AIMing a light across millions of kilometres
Imagine beaming a light across millions of kilometres of empty space, all the way back to Earth. ESA’s proposed Asteroid Impact Mission is intended to do just that: demonstrate laser communications across an unprecedented void.
The Asteroid Impact Mission, or AIM, undergoing detailed design ahead of a final go/no-go decision by ESA’s Ministerial Council in December 2016, is a deep-space technology-demonstration mission that would also be humanity’s first probe to a double asteroid.
Among its innovative technologies, laser communications would return results to scientists several times faster than standard radio signals.
“Optical communications in general is not yet a well-established technology for space and ESA’s European Data Relay System (EDRS) will be the first commercial application,” explains ESA optics engineer Zoran Sodnik.
“In principle it works something like Morse code, with encoded rapid flashes on and off. ERDS with satellites in high orbits will use laser links to return environmental data from Europe’s low-orbiting Sentinel satellites on a realtime basis, a technique previously demonstrated using ESA’s Alphasat and Artemis telecom missions.
“In 2013 ESA’s Optical Ground Station in Tenerife participated in a two-way contact with NASA’s LADEE lunar orbiter, across 400 000 km.
“But AIM will need to operate much further: we are benchmarking a maximum span of 75 million kilometres, or half the distance between Earth and the Sun. That might sound like a lot, but operating around Mars one day will involve much further distances still.”
A laser beam shone back from AIM’s 13.5 cm-diameter laser telescope at such a distance would have a ground footprint of about 1100 km – further than from London to Berlin. Also a lot but the equivalent radio beam radiating out across space would end up wider than our whole planet.
“The much higher frequency of laser light is what gives us higher directivity and as a result increased bandwidth,” adds ESA laser engineer Clemens Heese.
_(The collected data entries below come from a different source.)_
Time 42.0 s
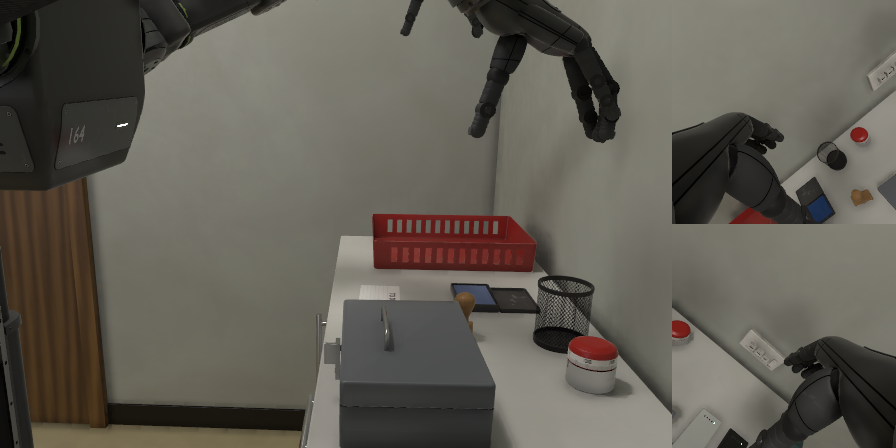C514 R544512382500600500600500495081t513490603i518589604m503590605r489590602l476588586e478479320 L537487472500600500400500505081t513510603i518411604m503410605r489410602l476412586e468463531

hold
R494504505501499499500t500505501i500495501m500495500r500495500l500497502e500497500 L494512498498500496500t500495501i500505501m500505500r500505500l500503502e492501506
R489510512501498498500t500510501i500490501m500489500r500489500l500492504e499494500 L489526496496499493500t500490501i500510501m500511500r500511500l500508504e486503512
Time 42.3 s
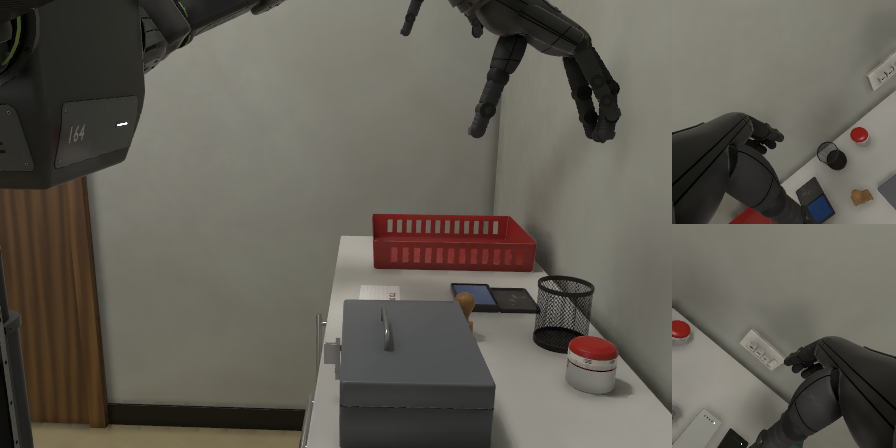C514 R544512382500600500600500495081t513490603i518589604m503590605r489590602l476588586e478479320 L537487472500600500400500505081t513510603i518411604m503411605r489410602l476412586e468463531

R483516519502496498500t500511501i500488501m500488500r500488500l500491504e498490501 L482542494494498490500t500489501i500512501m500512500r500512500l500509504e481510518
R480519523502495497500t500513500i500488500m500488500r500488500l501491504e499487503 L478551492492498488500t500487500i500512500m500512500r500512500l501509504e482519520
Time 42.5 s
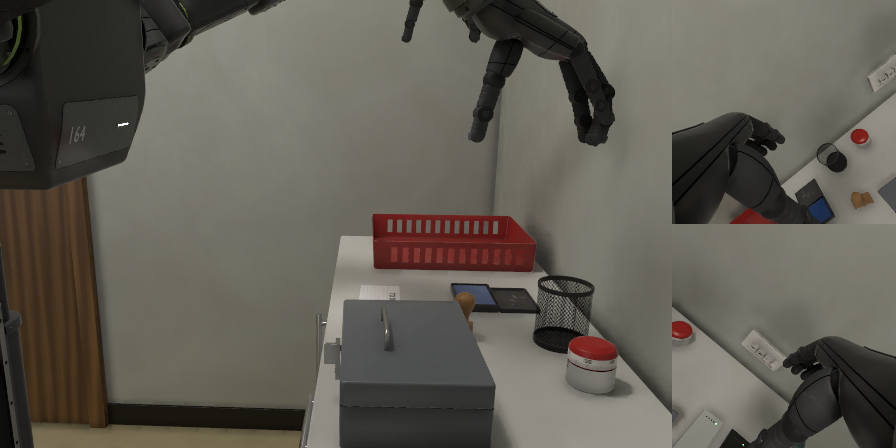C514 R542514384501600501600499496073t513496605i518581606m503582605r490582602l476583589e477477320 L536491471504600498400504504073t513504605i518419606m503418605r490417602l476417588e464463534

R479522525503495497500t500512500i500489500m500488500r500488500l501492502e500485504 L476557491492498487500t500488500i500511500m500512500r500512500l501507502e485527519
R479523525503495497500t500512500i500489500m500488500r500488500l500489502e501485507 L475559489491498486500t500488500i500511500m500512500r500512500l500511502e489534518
“At the same time, many photons will get lost on the way, so we need to use sophisticated photon counting methods to detect the signal reliably using our receiver telescope of around 1 m diameter.
“While radio communications is a very mature technology and close to optimum efficiency, there’s still lots of room for development with optical communications. So this is the way we need to go to really boost the quantity and speed of data we can deliver to scientists.”
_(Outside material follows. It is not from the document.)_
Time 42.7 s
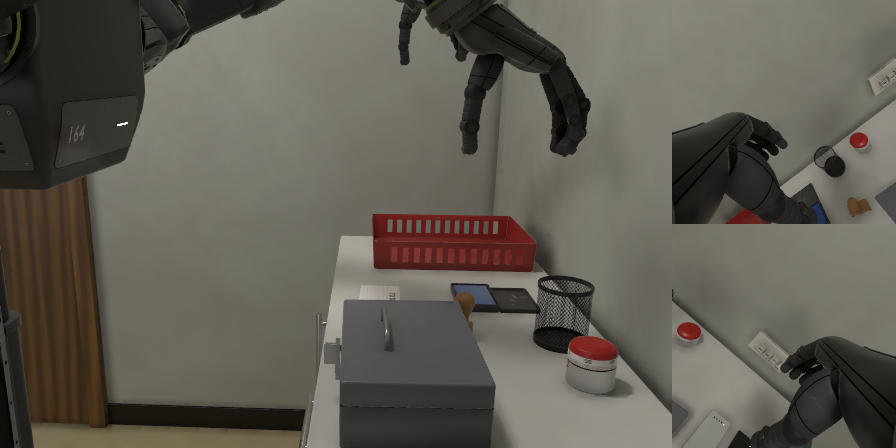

To meet the challenge, ESA’s AIM team this month issued technology pre-development contracts to industry to tackle key issues including telescope design, detector electronics and coarse and fine-pointing systems. To give an idea of the kind of pointing required, AIM will need to align with the signal from Earth to within the diameter of planet Mars seen in our terrestrial sky.
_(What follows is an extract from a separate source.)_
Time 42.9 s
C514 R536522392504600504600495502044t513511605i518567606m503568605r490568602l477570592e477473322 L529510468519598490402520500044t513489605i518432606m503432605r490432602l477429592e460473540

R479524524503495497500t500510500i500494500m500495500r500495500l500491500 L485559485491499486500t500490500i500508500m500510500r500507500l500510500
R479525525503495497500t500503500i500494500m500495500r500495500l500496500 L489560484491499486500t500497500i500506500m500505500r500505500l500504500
“At 39.3 kg, AIM’s laser system will be one of the single largest payload items,” explains Andres Galvez, heading ESA’s Science Analysis and System Support Unit.
“We intend to gain maximum utility from it, by also using it for scientific purposes: the laser can also serve as an altimeter to chart the asteroid.”
The system design is led by RUAG Space in Switzerland, building on its existing family of Optel laser communication terminals, the latest of which is tailored for direct-to-Earth downlinks from minisatellites.